There is a variety of technical approaches which can be applied to CDS, the easiest of which is the rule-based approach which solves problems by applying determined rules in the “if-then” manner. The first clinical decision support called MYCIN used a rule-based approach (“if-then”) to diagnose infectious diseases and was named after the antibiotics it was designed to recommend [71]. As this approach is rigid and only able to solve problems, which were previously defined in the database, machine-learning algorithms have gained importance over the past few years. The advantage is based on the ability to learn from previous cases and hence to continuously extend knowledge of the medical problem. Machine-learning algorithms used for these systems are artificial neural networks, random forest models, and Bayesian belief network models.
Stojadinovic et al. developed a CDS to predict the individual survival rate of patients diagnosed with colon cancer [72]. This CDS was built with a database containing knowledge about colonic cancer (e.g., clinical or pathological findings), a machine-learned Bayesian belief network algorithm, and a user interface to insert the necessary data and to depict the results respectively. To construct the database and validate the CDS, a total of 146,248 records from the Surveillance Epidemiology and End Results Database (SEER) were used. Among these records, the overall survival was analyzed, and a subgroup analysis was made for the use of the CDS. They found a positive predictive for their CDS value for mortality rates at 1, 2, 3, and 5 years at 74, 80, 82, and 84 %, respectively. Moreover, key variables and their importance for the patient’s outcome that changed over the years have been discovered. They can be applied to an individualized CDS. Although this program was tested on retrospective data, the potential of CDS is shown.

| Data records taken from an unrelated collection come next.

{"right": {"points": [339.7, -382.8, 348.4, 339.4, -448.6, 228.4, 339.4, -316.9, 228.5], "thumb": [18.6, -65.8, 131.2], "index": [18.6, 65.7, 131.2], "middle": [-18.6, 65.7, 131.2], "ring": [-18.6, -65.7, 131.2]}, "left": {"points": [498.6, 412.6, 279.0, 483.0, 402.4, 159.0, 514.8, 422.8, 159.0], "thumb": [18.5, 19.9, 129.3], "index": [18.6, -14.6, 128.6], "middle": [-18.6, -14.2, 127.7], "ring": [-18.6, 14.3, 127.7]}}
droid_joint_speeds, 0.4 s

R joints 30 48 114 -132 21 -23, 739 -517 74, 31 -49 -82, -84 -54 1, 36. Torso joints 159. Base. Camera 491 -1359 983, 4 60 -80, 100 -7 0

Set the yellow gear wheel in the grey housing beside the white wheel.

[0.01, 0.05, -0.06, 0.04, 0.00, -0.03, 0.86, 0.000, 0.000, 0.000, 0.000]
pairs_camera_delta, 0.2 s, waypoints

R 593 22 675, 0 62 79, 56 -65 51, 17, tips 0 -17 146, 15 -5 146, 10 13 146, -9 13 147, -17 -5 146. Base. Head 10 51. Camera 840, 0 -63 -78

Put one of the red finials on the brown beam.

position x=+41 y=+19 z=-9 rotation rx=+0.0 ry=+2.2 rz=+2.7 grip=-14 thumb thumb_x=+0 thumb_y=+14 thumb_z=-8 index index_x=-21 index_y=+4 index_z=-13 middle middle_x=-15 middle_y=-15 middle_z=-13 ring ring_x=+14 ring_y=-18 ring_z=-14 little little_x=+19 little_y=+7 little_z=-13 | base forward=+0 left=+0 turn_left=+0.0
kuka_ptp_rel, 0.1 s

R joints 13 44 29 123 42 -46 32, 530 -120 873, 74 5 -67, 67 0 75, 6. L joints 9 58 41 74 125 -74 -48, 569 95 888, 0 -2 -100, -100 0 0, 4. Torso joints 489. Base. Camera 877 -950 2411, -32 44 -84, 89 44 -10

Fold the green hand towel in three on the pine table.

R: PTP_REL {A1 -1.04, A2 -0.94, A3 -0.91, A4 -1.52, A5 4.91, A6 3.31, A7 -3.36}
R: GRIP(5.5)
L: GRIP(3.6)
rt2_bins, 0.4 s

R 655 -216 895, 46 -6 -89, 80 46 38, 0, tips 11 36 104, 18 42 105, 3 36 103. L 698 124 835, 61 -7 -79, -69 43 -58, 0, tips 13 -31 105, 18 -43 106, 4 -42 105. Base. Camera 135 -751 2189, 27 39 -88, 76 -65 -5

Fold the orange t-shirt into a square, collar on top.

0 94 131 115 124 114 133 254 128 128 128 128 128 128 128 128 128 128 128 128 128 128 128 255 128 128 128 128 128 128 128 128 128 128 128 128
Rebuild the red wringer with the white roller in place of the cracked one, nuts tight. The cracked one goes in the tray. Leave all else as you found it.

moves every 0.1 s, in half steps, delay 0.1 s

Currently, further CDS models have been constructed to facilitate a surgeon’s work, for example, prediction of the survival rates of patients after liver transplantation and treatment for acute appendicitis [73–75]. Recently, the Transregional Collaborative Research Centre “Cognition-Guided Surgery” has been funded at the University of Heidelberg, the Karlsruhe Institute of Technology, and German Cancer Research Center by the German Research Foundation (DFG). The aim is to create a technical, knowledge-based cognitive system to support the surgeon. It will act in a similar way to a human assistant while permanently retaining vital knowledge to be transferred, accumulated, and reused for future operations. One of the main objectives includes knowledge-based intraoperative surgical assistance.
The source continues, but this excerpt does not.